Hubs represent core business concepts, links represent relationships between hubs, and satellites store information about hubs and relationships between them.
It is especially suited for the Silver layer in the Medallion Architecture in the Data Lakehouse paradigm, where raw data is transformed into structured, business-ready models. The data vault is a data model that is well-suited to organizations that are adopting the
# Features
Data Vault separates data into small, flexible components to avoid breaking the model when new data sources or changes are introduced. It focuses on capturing raw data as-is and preserving full history. Recently, there has been a significant shift towards using Data Vaults as governed Data Lakes. This shift addresses the key challenges we’ve identified in Data Warehousing:
- Adapting to changing business environments
- Handling massive data sets
- Reducing the complexities of Data Warehouse design
- Enhancing accessibility for business users by modeling close to the business domain
- Allowing seamless integration of new data sources without affecting the existing architecture
# Layers
- Lanzing Zone (LZN)
- Raw Data Vault (RDV)
- Business Data Vault (BDV)
- Universal Data Model (UDM)
# Raw vs. Business Vault
Raw Vault is the first layer where data is loaded from source systems, following strict Data Vault modeling principles:
- It maintains full history and auditability of source data
- Data is stored in its original form without business transformations
- Uses Hubs (unique business keys), Links (relationships), and Satellites (descriptive attributes)
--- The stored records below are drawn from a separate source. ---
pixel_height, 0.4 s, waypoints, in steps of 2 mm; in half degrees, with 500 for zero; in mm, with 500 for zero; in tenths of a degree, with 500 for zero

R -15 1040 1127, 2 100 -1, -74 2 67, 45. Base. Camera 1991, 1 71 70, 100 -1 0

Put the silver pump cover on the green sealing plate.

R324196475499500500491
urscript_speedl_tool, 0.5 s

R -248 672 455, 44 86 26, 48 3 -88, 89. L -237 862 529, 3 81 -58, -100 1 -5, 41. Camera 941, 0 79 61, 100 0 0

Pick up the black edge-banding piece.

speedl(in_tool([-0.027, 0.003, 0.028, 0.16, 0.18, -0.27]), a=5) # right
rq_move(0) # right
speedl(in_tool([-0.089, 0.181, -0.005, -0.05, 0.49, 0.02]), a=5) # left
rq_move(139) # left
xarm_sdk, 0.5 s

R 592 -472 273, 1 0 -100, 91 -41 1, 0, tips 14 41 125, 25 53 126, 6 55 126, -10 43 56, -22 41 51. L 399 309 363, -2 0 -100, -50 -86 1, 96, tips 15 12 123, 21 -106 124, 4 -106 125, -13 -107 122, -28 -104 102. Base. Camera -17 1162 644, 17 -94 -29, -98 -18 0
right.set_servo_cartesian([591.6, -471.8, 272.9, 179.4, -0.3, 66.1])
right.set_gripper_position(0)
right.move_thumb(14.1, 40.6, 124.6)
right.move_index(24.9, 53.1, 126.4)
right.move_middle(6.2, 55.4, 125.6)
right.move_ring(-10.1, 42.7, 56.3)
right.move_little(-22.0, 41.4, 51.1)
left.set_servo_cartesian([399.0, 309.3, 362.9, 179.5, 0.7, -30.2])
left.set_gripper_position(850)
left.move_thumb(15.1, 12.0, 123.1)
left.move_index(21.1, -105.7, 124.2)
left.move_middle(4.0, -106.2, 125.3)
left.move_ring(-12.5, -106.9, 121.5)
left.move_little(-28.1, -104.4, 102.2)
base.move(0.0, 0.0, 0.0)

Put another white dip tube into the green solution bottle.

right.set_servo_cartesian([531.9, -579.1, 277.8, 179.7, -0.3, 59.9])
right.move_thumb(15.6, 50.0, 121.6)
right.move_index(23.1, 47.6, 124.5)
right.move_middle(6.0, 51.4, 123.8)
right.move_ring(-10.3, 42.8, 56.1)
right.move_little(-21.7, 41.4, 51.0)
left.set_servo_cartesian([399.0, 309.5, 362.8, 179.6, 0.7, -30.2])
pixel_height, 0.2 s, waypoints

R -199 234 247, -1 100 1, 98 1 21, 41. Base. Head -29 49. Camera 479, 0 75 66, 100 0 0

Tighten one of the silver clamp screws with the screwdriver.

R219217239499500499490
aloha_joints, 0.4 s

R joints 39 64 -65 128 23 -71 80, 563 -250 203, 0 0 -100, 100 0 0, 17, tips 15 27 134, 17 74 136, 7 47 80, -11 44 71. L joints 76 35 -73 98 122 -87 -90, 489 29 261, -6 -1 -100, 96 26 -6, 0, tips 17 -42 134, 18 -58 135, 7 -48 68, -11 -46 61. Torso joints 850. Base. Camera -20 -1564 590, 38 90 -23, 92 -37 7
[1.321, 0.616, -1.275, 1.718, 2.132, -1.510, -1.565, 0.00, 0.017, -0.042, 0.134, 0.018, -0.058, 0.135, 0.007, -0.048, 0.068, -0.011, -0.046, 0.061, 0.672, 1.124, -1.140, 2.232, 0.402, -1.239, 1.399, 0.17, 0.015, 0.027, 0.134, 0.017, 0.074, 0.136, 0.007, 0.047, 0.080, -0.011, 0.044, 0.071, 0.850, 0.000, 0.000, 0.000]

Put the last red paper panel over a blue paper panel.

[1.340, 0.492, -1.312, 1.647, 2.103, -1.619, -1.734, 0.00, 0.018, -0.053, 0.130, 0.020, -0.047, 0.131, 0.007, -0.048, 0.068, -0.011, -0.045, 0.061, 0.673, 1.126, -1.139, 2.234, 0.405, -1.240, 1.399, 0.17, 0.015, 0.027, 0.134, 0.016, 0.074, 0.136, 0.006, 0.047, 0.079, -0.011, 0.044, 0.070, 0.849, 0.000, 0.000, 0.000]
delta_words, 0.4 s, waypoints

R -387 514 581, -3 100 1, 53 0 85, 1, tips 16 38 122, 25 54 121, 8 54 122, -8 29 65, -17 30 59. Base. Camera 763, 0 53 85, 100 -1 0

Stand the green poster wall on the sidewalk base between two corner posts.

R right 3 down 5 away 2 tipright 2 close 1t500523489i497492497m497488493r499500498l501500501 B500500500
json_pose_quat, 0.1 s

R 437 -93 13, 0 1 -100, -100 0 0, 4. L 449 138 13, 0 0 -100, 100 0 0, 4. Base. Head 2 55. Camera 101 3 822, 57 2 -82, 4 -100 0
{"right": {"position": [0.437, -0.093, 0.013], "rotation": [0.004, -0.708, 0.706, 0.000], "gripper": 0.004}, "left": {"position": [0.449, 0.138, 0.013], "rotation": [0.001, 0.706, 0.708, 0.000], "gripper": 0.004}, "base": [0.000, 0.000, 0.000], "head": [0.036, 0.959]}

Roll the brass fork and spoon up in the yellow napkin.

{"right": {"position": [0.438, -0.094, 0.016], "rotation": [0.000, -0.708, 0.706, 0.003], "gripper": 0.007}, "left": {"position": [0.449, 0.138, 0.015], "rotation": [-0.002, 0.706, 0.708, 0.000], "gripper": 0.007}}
- Focuses on capturing and preserving source data exactly as received
Business Vault serves as a transformation layer that:
- Can be a Logical Data Model, not physical database objects
- Contains derived business rules and calculations
- Implements data quality rules and business definitions
- May combine data from multiple Raw Vault entities
- Creates business-friendly views and structures
- Can include Point-in-Time (PIT) and Bridge tables for easier querying
- Sometimes implements slowly changing dimensions (SCD) logic
# Data Vault 2.0?
Data Vault 2.0 is an enhanced and standardized version of the original Data Vault modeling approach designed for modern data engineering.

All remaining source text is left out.